Addressing Ivorians for the first time since the country's post-election crisis came to a head, Ouattara appealed for national reconciliation and a resumption of economic activity in the world's leading cocoa producer.
"The curfew will be relaxed as from Friday April 8 to enable a progressive return to normality," he declared.
UN Secretary General Ban Ki-moon urged Gbagbo to quit power before it was "too late".
"It is absolutely necessary at this time that, before too late, he has to cede his power to the democratically elected leader, Mr Ouattara," Ban said, adding: "It is his last opportunity to gracefully exit from this."
At the same time, the UN envoy to the west African country said Gbagbo would be taken alive and put on trial.
"Sooner or later he will be captured and brought to justice," Ambassador Youssoufou Bamba told a press conference, while insisting that Ouattara wants his rival taken alive even though his forces have carried out one offensive against the Gbagbo bunker.

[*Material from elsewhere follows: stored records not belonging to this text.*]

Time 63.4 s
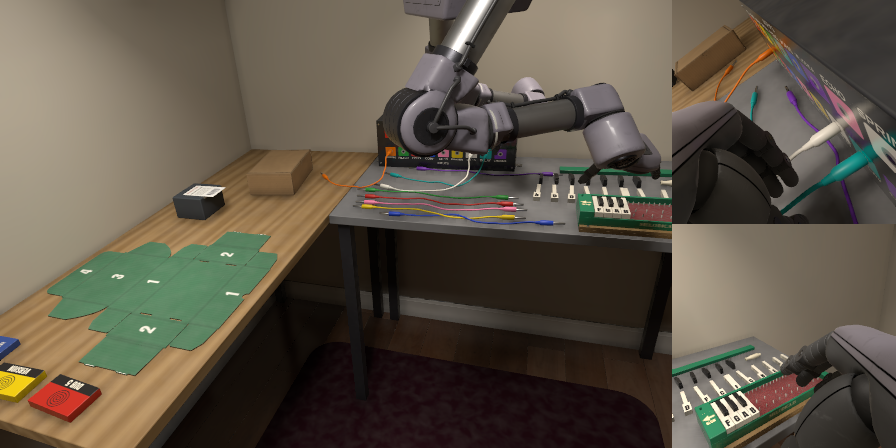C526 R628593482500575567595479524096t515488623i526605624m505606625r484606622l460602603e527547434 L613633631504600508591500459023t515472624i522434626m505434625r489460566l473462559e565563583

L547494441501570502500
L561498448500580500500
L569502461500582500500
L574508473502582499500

"Too much blood has been shed. We would not give the luxury to Mr Gbagbo to be a martyr. He will be captured alive and will respond before justice for the crimes he has committed," the envoy said.
On Wednesday Ouattara fighters tried to storm the residence but had to pull back after heavy fighting in which the home of the Japanese ambassador was surrounded as Gbagbo's fighters used it to launch rockets and cannon fire.

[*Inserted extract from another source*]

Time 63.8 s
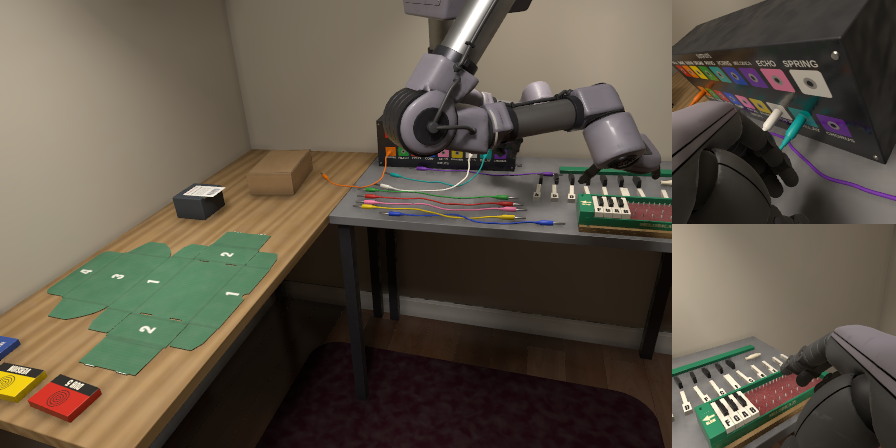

Ambassador Yoshifumi Okamura and several aides hid in a saferoom until French forces staged a dramatic helicopter rescue, extracting the group at about 11:00 pm and moving them to a French military camp, officials said.

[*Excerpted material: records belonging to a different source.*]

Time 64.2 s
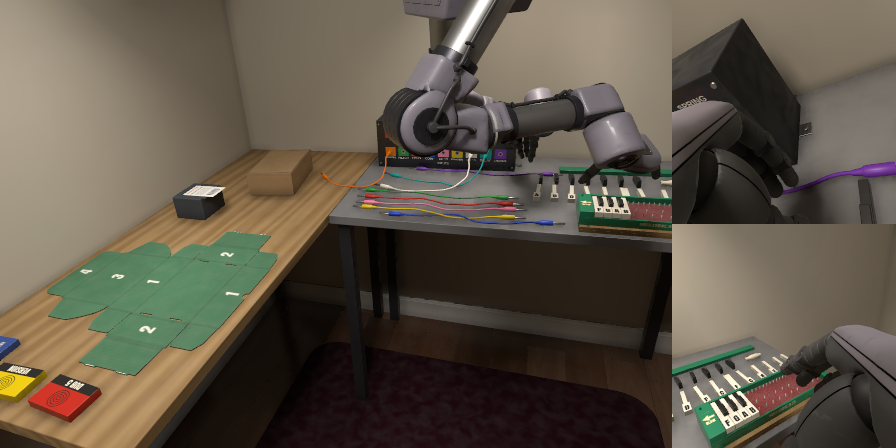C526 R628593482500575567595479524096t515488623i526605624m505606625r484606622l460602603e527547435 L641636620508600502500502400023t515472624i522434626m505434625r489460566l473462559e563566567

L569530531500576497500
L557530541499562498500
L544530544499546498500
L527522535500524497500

"There was no major fighting, and no injuries among the French soldiers involved," French military spokesman Colonel Thierry Burkhard said.
Israel had also asked French forces to extract its diplomats from the conflict-torn city, French Foreign Minister Alain Juppe said in Paris.
About 1,100 foreigners have been flown out of the commercial capital since Sunday, while 1,548 foreign citizens were being sheltered at the military base, a French force spokesman said.
"Today, at the moment, former president Gbagbo's forces are reportedly fewer than 1,000, including 200 at his residence," French Defence Minister Gerard Longuet said.
Ouattara's camp earlier said they were going to storm the bunker and forcibly remove Gbagbo to end his decade-long rule of the world's number one cocoa producer after losing November elections.
In France a government source said Ouattara forces had launched a final assault after negotiations to persuade Gbagbo to give up power failed.
Gbagbo's camp condemned the move as an "assassination attempt".
After calling for a ceasefire and retreating to the bunker with his wife Simone and a few others, Gbagbo insisted in a radio interview late Tuesday he would not accept he had lost the vote and he was prepared to die.
Gbagbo was elected in 2000 and postponed polls due in 2005 several times before allowing them to go ahead last year, only to reject the result issued by the election authority and backed by the United Nations.
Several hundred people have been killed in violence linked to the presidential standoff, with reports of massacres of hundreds in the west last week, while up to a million had fled their homes, according to UN figures.
Ouattara also promised in his televised address that "light will be shed on all the massacres and the crimes" which might have been committed.
"The authors of the crimes will be punished," he said, calling on his troops "to be exemplary in their behaviour and to abstain from any crime, any violence against the population or any act of pillage."
The humanitarian situation in Abidjan was "absolutely dramatic," the UN Office for the Coordination of Humanitarian Affairs said, with hospitals and public services not working and bodies lying in the streets.
"There are armed rebel groups who don't know on which side they are -- who are looting not only private houses but also some stocks of humanitarian agencies, that's unacceptable," spokeswoman Elisabeth Byrs said in Geneva.